Rare, cool wasteland-set movie, a whole methodically-posed headfuck art-feature a half decade before Marienbad. Vague reverb-affected announcements echo on the soundtrack as a truck drives over gravel and desert. I’m happy to see there are still flocks of birds after the German apocalypse. Driver drags passenger’s luggage to an abandoned-looking town where he finds a kid among drum-and-bass soundtrack jazz. The man loses his shit, pulls a gun on the kid (covered in ants) for not speaking, the woman spills her drink on purpose. Everything from the editing to the focus and music and sound takes turns messing with your head.

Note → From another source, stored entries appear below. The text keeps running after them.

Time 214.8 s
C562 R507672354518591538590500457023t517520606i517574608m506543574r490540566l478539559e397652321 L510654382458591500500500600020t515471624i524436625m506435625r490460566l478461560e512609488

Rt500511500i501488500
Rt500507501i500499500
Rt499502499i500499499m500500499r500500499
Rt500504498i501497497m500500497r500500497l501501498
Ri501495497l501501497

A monologue about Sisyphus as the moody driver lies under the truck covered in oil. I can’t tell if the movie is a time loop or if we spent some time in a flashback. Eventually the man finds a cute girl and shoots her dead – biggest surprise is when the cops show up and bust him, in what I’d assumed was a lawless wasteland. After the Goalie, I programmed an accidental double-feature of German stories of motiveless murder.
The credits claim participation by Hans Richter (according to a Richter interview, not true) and commentary by Albert Camus. Played Locarno ’55 alongside a couple of Jiri Trnka features and a Karel Zeman, a lot of nazi movies, and the latest prestige dramas from the US, UK, Germany and France
Vogel’s descriptions are off to a shaky start. “In a desolate, destroyed landscape – bearing now irrelevant traces of technological society – a man and a boy try to find their way under a
fierce sun.” There’s cars, oil, money and cops, all still relevant, and the boy isn’t trying to find his way anyplace.
–
More of Vogel’s Subversives…
Blue Moses (1962, Stan Brakhage)
Melies motion/edit tricks in a flickering cave. Sync sound! Clean dialogue, no music/fx, of a rich-voiced Wellesian actor, or maybe Charlton Hestonian per the film title. He seems to be riffing in a field, unsure what to say, Brakhage holding still on the actor but going into jitter-mode whenever the camera looks away at the scenery. The actor goes through a range of looks, sometimes wearing so much makeup he looks like a cartoon. Repetition of the credits (drawn in chalk on the rocks). In the last section the actor’s words and a projector beam with Stan’s shadow draw our attention to the filmmaking process. I’m out of the habit of watching Brakhage films – this is from the Dog Star Man years and is very good. Actor Robert Benson, a fellow Colorado resident, had also appeared in Desistfilm.
–
Canyon (1970, Jon Jost)
Full-day time-lapse looking over the Grand Canyon… shooting a few seconds at a time, lap dissolving the segments. I’d only seen narrative(ish) work by Jost, wasn’t aware of the shorts. Silent, so I played El Ten Eleven’s “Growing Shorter,” which worked great.